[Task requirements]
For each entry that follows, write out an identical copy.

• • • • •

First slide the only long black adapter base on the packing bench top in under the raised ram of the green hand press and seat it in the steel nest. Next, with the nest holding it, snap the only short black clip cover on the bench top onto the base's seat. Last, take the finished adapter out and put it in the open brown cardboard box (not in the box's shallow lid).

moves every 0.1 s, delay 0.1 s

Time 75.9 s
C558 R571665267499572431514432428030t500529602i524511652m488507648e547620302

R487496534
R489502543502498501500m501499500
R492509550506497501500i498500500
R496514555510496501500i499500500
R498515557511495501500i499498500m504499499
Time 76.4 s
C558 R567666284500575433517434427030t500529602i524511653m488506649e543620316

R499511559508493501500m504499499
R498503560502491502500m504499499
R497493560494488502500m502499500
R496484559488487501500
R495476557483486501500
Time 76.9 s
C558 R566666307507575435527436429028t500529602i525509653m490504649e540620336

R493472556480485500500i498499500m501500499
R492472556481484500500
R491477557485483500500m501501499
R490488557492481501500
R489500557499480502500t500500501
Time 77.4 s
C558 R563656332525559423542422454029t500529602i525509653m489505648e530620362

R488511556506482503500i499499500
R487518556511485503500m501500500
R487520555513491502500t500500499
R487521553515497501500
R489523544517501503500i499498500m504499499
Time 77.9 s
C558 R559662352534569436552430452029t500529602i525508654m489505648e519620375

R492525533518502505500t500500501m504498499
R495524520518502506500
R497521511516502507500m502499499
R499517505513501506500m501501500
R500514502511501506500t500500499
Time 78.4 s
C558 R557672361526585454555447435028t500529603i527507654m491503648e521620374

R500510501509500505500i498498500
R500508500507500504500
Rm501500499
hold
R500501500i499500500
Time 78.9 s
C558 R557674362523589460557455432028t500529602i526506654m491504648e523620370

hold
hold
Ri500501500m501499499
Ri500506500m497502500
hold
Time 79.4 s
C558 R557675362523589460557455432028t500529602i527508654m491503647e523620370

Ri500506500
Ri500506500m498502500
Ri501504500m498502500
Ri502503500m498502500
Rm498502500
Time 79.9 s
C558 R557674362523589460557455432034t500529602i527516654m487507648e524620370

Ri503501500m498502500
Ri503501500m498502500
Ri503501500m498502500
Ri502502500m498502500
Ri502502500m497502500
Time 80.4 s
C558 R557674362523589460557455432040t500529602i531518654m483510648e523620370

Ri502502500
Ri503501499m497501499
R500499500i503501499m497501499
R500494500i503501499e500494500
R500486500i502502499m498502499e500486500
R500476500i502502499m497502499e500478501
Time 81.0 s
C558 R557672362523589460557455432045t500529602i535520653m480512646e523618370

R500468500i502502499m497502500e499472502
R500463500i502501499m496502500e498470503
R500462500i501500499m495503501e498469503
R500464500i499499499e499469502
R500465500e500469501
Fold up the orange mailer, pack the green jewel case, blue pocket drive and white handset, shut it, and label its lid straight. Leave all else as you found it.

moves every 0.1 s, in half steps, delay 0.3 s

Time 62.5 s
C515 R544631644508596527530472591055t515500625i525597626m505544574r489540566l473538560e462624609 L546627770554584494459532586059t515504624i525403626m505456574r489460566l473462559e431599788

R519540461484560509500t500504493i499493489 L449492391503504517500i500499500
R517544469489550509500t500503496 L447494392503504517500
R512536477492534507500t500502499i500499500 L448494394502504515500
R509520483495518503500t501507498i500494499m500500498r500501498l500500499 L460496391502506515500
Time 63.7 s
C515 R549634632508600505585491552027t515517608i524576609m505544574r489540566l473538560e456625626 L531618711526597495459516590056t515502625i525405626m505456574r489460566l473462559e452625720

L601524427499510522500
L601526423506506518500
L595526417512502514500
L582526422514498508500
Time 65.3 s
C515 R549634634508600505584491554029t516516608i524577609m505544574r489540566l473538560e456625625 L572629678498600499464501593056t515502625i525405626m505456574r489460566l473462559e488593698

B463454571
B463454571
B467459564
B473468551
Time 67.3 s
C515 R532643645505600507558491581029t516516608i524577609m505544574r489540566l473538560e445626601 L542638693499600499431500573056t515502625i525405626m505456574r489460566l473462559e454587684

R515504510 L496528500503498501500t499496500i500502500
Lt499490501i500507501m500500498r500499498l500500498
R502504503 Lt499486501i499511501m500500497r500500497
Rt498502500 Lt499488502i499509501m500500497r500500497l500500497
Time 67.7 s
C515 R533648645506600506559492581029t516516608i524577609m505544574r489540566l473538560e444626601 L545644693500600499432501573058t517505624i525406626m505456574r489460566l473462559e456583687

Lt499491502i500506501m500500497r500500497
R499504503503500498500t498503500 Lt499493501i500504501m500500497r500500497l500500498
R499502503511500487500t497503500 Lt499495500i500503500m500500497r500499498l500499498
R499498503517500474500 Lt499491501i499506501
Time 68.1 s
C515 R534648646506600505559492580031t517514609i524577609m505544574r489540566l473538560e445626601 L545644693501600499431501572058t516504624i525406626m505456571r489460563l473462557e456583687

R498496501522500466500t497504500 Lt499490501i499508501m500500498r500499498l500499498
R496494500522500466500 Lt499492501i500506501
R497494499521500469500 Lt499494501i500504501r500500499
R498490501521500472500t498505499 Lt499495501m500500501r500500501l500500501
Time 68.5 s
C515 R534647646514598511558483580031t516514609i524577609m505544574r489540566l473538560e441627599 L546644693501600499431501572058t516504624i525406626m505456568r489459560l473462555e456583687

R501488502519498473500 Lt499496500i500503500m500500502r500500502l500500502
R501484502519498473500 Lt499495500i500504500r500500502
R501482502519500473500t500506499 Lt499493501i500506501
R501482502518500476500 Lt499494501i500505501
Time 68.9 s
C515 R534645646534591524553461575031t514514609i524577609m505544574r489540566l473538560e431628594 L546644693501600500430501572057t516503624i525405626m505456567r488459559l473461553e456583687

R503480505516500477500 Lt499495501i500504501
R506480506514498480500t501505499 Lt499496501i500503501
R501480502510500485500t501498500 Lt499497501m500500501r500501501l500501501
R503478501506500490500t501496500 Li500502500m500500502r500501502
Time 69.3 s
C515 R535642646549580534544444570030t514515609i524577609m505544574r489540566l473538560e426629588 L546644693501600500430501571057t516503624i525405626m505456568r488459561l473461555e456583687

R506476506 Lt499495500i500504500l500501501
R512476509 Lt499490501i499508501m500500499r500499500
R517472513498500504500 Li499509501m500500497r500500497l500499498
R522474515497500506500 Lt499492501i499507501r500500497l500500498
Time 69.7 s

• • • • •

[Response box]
First slide the only long black adapter base on the packing bench top in under the raised ram of the green hand press and seat it in the steel nest. Next, with the nest holding it, snap the only short black clip cover on the bench top onto the base's seat. Last, take the finished adapter out and put it in the open brown cardboard box (not in the box's shallow lid).

moves every 0.1 s, delay 0.1 s

Time 75.9 s
C558 R571665267499572431514432428030t500529602i524511652m488507648e547620302

R487496534
R489502543502498501500m501499500
R492509550506497501500i498500500
R496514555510496501500i499500500
R498515557511495501500i499498500m504499499
Time 76.4 s
C558 R567666284500575433517434427030t500529602i524511653m488506649e543620316

R499511559508493501500m504499499
R498503560502491502500m504499499
R497493560494488502500m502499500
R496484559488487501500
R495476557483486501500
Time 76.9 s
C558 R566666307507575435527436429028t500529602i525509653m490504649e540620336

R493472556480485500500i498499500m501500499
R492472556481484500500
R491477557485483500500m501501499
R490488557492481501500
R489500557499480502500t500500501
Time 77.4 s
C558 R563656332525559423542422454029t500529602i525509653m489505648e530620362

R488511556506482503500i499499500
R487518556511485503500m501500500
R487520555513491502500t500500499
R487521553515497501500
R489523544517501503500i499498500m504499499
Time 77.9 s
C558 R559662352534569436552430452029t500529602i525508654m489505648e519620375

R492525533518502505500t500500501m504498499
R495524520518502506500
R497521511516502507500m502499499
R499517505513501506500m501501500
R500514502511501506500t500500499
Time 78.4 s
C558 R557672361526585454555447435028t500529603i527507654m491503648e521620374

R500510501509500505500i498498500
R500508500507500504500
Rm501500499
hold
R500501500i499500500
Time 78.9 s
C558 R557674362523589460557455432028t500529602i526506654m491504648e523620370

hold
hold
Ri500501500m501499499
Ri500506500m497502500
hold
Time 79.4 s
C558 R557675362523589460557455432028t500529602i527508654m491503647e523620370

Ri500506500
Ri500506500m498502500
Ri501504500m498502500
Ri502503500m498502500
Rm498502500
Time 79.9 s
C558 R557674362523589460557455432034t500529602i527516654m487507648e524620370

Ri503501500m498502500
Ri503501500m498502500
Ri503501500m498502500
Ri502502500m498502500
Ri502502500m497502500
Time 80.4 s
C558 R557674362523589460557455432040t500529602i531518654m483510648e523620370

Ri502502500
Ri503501499m497501499
R500499500i503501499m497501499
R500494500i503501499e500494500
R500486500i502502499m498502499e500486500
R500476500i502502499m497502499e500478501
Time 81.0 s
C558 R557672362523589460557455432045t500529602i535520653m480512646e523618370

R500468500i502502499m497502500e499472502
R500463500i502501499m496502500e498470503
R500462500i501500499m495503501e498469503
R500464500i499499499e499469502
R500465500e500469501
Fold up the orange mailer, pack the green jewel case, blue pocket drive and white handset, shut it, and label its lid straight. Leave all else as you found it.

moves every 0.1 s, in half steps, delay 0.3 s

Time 62.5 s
C515 R544631644508596527530472591055t515500625i525597626m505544574r489540566l473538560e462624609 L546627770554584494459532586059t515504624i525403626m505456574r489460566l473462559e431599788

R519540461484560509500t500504493i499493489 L449492391503504517500i500499500
R517544469489550509500t500503496 L447494392503504517500
R512536477492534507500t500502499i500499500 L448494394502504515500
R509520483495518503500t501507498i500494499m500500498r500501498l500500499 L460496391502506515500
Time 63.7 s
C515 R549634632508600505585491552027t515517608i524576609m505544574r489540566l473538560e456625626 L531618711526597495459516590056t515502625i525405626m505456574r489460566l473462559e452625720

L601524427499510522500
L601526423506506518500
L595526417512502514500
L582526422514498508500
Time 65.3 s
C515 R549634634508600505584491554029t516516608i524577609m505544574r489540566l473538560e456625625 L572629678498600499464501593056t515502625i525405626m505456574r489460566l473462559e488593698

B463454571
B463454571
B467459564
B473468551
Time 67.3 s
C515 R532643645505600507558491581029t516516608i524577609m505544574r489540566l473538560e445626601 L542638693499600499431500573056t515502625i525405626m505456574r489460566l473462559e454587684

R515504510 L496528500503498501500t499496500i500502500
Lt499490501i500507501m500500498r500499498l500500498
R502504503 Lt499486501i499511501m500500497r500500497
Rt498502500 Lt499488502i499509501m500500497r500500497l500500497
Time 67.7 s
C515 R533648645506600506559492581029t516516608i524577609m505544574r489540566l473538560e444626601 L545644693500600499432501573058t517505624i525406626m505456574r489460566l473462559e456583687

Lt499491502i500506501m500500497r500500497
R499504503503500498500t498503500 Lt499493501i500504501m500500497r500500497l500500498
R499502503511500487500t497503500 Lt499495500i500503500m500500497r500499498l500499498
R499498503517500474500 Lt499491501i499506501
Time 68.1 s
C515 R534648646506600505559492580031t517514609i524577609m505544574r489540566l473538560e445626601 L545644693501600499431501572058t516504624i525406626m505456571r489460563l473462557e456583687

R498496501522500466500t497504500 Lt499490501i499508501m500500498r500499498l500499498
R496494500522500466500 Lt499492501i500506501
R497494499521500469500 Lt499494501i500504501r500500499
R498490501521500472500t498505499 Lt499495501m500500501r500500501l500500501
Time 68.5 s
C515 R534647646514598511558483580031t516514609i524577609m505544574r489540566l473538560e441627599 L546644693501600499431501572058t516504624i525406626m505456568r489459560l473462555e456583687

R501488502519498473500 Lt499496500i500503500m500500502r500500502l500500502
R501484502519498473500 Lt499495500i500504500r500500502
R501482502519500473500t500506499 Lt499493501i500506501
R501482502518500476500 Lt499494501i500505501
Time 68.9 s
C515 R534645646534591524553461575031t514514609i524577609m505544574r489540566l473538560e431628594 L546644693501600500430501572057t516503624i525405626m505456567r488459559l473461553e456583687

R503480505516500477500 Lt499495501i500504501
R506480506514498480500t501505499 Lt499496501i500503501
R501480502510500485500t501498500 Lt499497501m500500501r500501501l500501501
R503478501506500490500t501496500 Li500502500m500500502r500501502
Time 69.3 s
C515 R535642646549580534544444570030t514515609i524577609m505544574r489540566l473538560e426629588 L546644693501600500430501571057t516503624i525405626m505456568r488459561l473461555e456583687

R506476506 Lt499495500i500504500l500501501
R512476509 Lt499490501i499508501m500500499r500499500
R517472513498500504500 Li499509501m500500497r500500497l500499498
R522474515497500506500 Lt499492501i499507501r500500497l500500498
Time 69.7 s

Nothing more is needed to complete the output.